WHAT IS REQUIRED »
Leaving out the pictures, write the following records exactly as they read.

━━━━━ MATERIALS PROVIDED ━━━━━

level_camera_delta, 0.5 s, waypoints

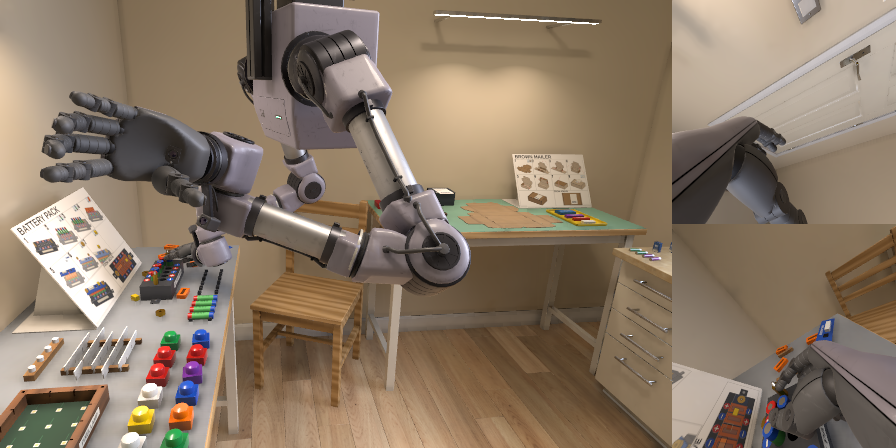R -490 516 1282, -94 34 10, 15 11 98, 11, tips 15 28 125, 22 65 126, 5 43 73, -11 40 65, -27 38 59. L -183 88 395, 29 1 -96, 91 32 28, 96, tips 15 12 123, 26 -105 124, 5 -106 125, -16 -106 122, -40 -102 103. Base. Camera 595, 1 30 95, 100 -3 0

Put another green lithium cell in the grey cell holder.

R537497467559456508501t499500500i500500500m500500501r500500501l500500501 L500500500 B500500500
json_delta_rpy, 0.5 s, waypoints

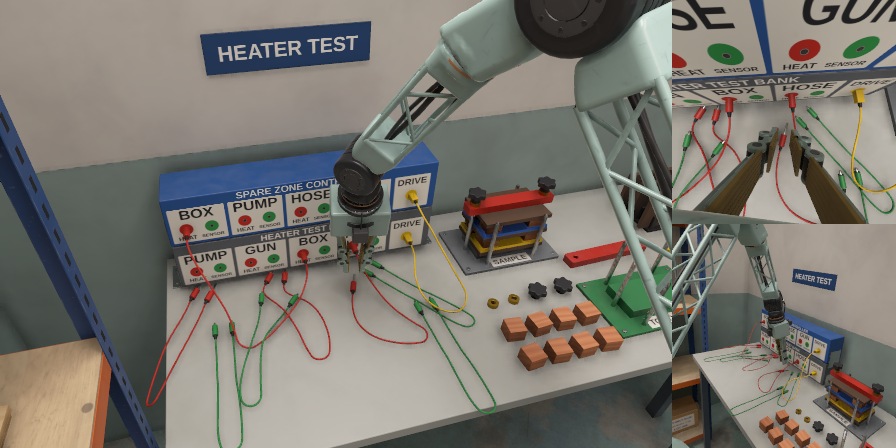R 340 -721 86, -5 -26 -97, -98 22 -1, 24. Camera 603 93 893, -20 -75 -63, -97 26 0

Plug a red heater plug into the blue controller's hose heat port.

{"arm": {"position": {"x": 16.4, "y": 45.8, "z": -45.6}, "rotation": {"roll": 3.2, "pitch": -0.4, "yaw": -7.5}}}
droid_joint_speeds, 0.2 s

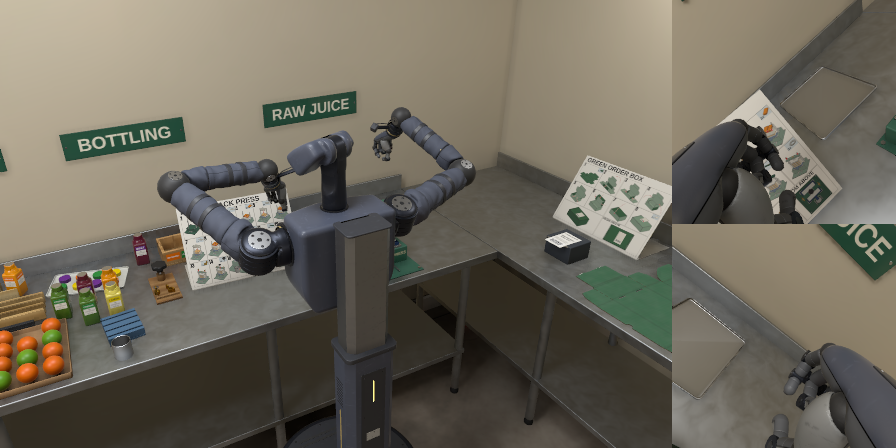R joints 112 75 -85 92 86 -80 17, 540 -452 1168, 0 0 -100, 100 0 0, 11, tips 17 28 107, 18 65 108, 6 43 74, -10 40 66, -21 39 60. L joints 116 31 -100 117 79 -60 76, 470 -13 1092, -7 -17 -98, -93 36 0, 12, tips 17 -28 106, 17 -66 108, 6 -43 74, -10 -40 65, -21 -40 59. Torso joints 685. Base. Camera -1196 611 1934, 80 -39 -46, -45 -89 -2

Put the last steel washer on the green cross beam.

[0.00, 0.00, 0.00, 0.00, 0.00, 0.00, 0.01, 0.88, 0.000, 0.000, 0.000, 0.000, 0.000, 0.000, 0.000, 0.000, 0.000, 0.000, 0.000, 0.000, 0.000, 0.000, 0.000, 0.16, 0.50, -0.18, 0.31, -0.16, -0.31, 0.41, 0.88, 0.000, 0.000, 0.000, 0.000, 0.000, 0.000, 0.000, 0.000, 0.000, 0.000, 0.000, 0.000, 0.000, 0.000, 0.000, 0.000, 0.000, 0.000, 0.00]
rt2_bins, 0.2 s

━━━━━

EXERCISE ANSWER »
level_camera_delta, 0.5 s, waypoints

R -490 516 1282, -94 34 10, 15 11 98, 11, tips 15 28 125, 22 65 126, 5 43 73, -11 40 65, -27 38 59. L -183 88 395, 29 1 -96, 91 32 28, 96, tips 15 12 123, 26 -105 124, 5 -106 125, -16 -106 122, -40 -102 103. Base. Camera 595, 1 30 95, 100 -3 0

Put another green lithium cell in the grey cell holder.

R537497467559456508501t499500500i500500500m500500501r500500501l500500501 L500500500 B500500500
json_delta_rpy, 0.5 s, waypoints

R 340 -721 86, -5 -26 -97, -98 22 -1, 24. Camera 603 93 893, -20 -75 -63, -97 26 0

Plug a red heater plug into the blue controller's hose heat port.

{"arm": {"position": {"x": 16.4, "y": 45.8, "z": -45.6}, "rotation": {"roll": 3.2, "pitch": -0.4, "yaw": -7.5}}}
droid_joint_speeds, 0.2 s

R joints 112 75 -85 92 86 -80 17, 540 -452 1168, 0 0 -100, 100 0 0, 11, tips 17 28 107, 18 65 108, 6 43 74, -10 40 66, -21 39 60. L joints 116 31 -100 117 79 -60 76, 470 -13 1092, -7 -17 -98, -93 36 0, 12, tips 17 -28 106, 17 -66 108, 6 -43 74, -10 -40 65, -21 -40 59. Torso joints 685. Base. Camera -1196 611 1934, 80 -39 -46, -45 -89 -2

Put the last steel washer on the green cross beam.

[0.00, 0.00, 0.00, 0.00, 0.00, 0.00, 0.01, 0.88, 0.000, 0.000, 0.000, 0.000, 0.000, 0.000, 0.000, 0.000, 0.000, 0.000, 0.000, 0.000, 0.000, 0.000, 0.000, 0.16, 0.50, -0.18, 0.31, -0.16, -0.31, 0.41, 0.88, 0.000, 0.000, 0.000, 0.000, 0.000, 0.000, 0.000, 0.000, 0.000, 0.000, 0.000, 0.000, 0.000, 0.000, 0.000, 0.000, 0.000, 0.000, 0.00]
rt2_bins, 0.2 s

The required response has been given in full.